This is really awesome! I am currently trying to replicate some analysis with vector data cubes done by folks at earthmover in a recent blog post using xarray. I still face some challenges with interpreting ERA5 longitude values (between 0-360°) and st_extract() does not seem to work as efficiently as one might hope when comparing to the time it takes to generate the plot (which is amazingly fast).
remotes::install_github("r-spatial/stars", ref = "b1be457")
#> Skipping install of 'stars' from a github remote, the SHA1 (b1be4573) has not changed since last install.
#> Use `force = TRUE` to force installation
library(sf)
#> Linking to GEOS 3.12.2, GDAL 3.9.1, PROJ 9.4.1; sf_use_s2() is TRUE
library(stars)
#> Loading required package: abind
library(viridis)
#> Loading required package: viridisLite
# read zarr
url <- "https://storage.googleapis.com/weatherbench2/datasets/era5/1959-2022-full_37-6h-0p25deg-chunk-1.zarr-v2/"
dsn <- glue::glue('ZARR:"/vsicurl/{url}"')
era5_ds <- read_mdim(dsn, proxy = TRUE, variable = c("2m_temperature", "10m_u_component_of_wind"))
# see https://confluence.ecmwf.int/display/CKB/ERA5%3A+What+is+the+spatial+reference
era5_ds <- st_set_dimensions(era5_ds, "longitude", values = st_get_dimension_values(era5_ds, "longitude") - 180)
# subset
start <- as.POSIXct("2017-01-01 00:00:00 UTC")
end <- as.POSIXct("2018-02-01 00:00:00 UTC")
time <- st_get_dimension_values(era5_ds, "time")
(era5_ds_sub <- era5_ds[,,,which(time >= start & time < end)])
#> stars_proxy object with 2 attributes in 2 file(s):
#> $`2m_temperature`
#> [1] "[...]/"
#>
#> $`10m_u_component_of_wind`
#> [1] "[...]/"
#>
#> dimension(s):
#> from to offset delta refsys x/y
#> longitude 1 1440 -180 0.25 NA [x]
#> latitude 1 721 90.12 -0.25 NA [y]
#> time 84741 86324 1959-01-01 UTC 6 hours POSIXct
# plot
era5_ds_sub["2m_temperature",,,1583, drop = TRUE] |> # does not drop time
plot(axes = TRUE, key.pos = 4, col = viridis_pal()) # how to put time as title?

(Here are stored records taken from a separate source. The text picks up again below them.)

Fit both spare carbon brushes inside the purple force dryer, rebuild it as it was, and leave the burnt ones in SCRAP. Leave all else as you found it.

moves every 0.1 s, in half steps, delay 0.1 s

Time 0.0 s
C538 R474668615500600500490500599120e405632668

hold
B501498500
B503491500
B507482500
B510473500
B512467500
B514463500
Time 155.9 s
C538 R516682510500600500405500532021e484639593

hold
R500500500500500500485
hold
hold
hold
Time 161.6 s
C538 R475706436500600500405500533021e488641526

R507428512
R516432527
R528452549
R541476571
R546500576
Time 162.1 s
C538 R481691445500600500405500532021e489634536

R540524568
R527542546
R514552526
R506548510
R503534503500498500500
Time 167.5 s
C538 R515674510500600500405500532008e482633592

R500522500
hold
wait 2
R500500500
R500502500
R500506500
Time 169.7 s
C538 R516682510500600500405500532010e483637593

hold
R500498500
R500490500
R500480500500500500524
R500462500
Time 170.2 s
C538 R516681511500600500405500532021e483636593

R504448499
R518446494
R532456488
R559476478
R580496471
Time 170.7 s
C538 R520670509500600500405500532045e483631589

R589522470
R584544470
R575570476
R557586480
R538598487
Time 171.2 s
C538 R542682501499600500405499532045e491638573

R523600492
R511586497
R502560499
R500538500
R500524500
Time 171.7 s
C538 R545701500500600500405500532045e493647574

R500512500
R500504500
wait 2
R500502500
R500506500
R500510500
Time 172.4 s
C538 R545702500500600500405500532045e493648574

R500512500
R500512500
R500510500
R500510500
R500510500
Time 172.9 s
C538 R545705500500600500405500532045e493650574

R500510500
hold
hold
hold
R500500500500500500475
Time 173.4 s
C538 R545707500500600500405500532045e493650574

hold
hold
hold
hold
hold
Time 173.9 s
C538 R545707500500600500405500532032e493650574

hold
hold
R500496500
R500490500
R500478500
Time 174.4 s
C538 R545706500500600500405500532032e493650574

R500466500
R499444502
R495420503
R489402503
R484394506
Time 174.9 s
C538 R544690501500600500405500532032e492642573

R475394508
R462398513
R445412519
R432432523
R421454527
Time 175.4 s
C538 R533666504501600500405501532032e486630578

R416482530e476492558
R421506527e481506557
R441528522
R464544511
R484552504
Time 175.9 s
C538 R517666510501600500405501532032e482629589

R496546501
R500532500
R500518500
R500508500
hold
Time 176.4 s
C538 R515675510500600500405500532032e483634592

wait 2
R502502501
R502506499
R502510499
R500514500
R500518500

#> Warning in st_is_longlat(x): bounding box has potentially an invalid value
#> range for longlat data
#> Warning in st_is_longlat(x): bounding box has potentially an invalid value
#> range for longlat data

# cities
parquet <- "https://huggingface.co/api/datasets/jamescalam/world-cities-geo/parquet/default/train/0.parquet"
cities <- read_sf(parquet)
cities <- st_as_sf(cities,coords = c("longitude", "latitude"), crs = "EPSG:4326")
(cities_eur <- subset(cities, continent == "Europe"))
#> Simple feature collection with 2844 features and 7 fields
#> Geometry type: POINT
#> Dimension: XY
#> Bounding box: xmin: -25.66667 ymin: 28 xmax: 39.74 ymax: 67.85572
#> Geodetic CRS: WGS 84
#> # A tibble: 2,844 × 8
#> city country region continent x y z geometry
#> <chr> <chr> <chr> <chr> <dbl> <dbl> <dbl> <POINT [°]>
#> 1 Tirana Albania South… Europe 4501. 1622. 4207. (19.81889 41.3275)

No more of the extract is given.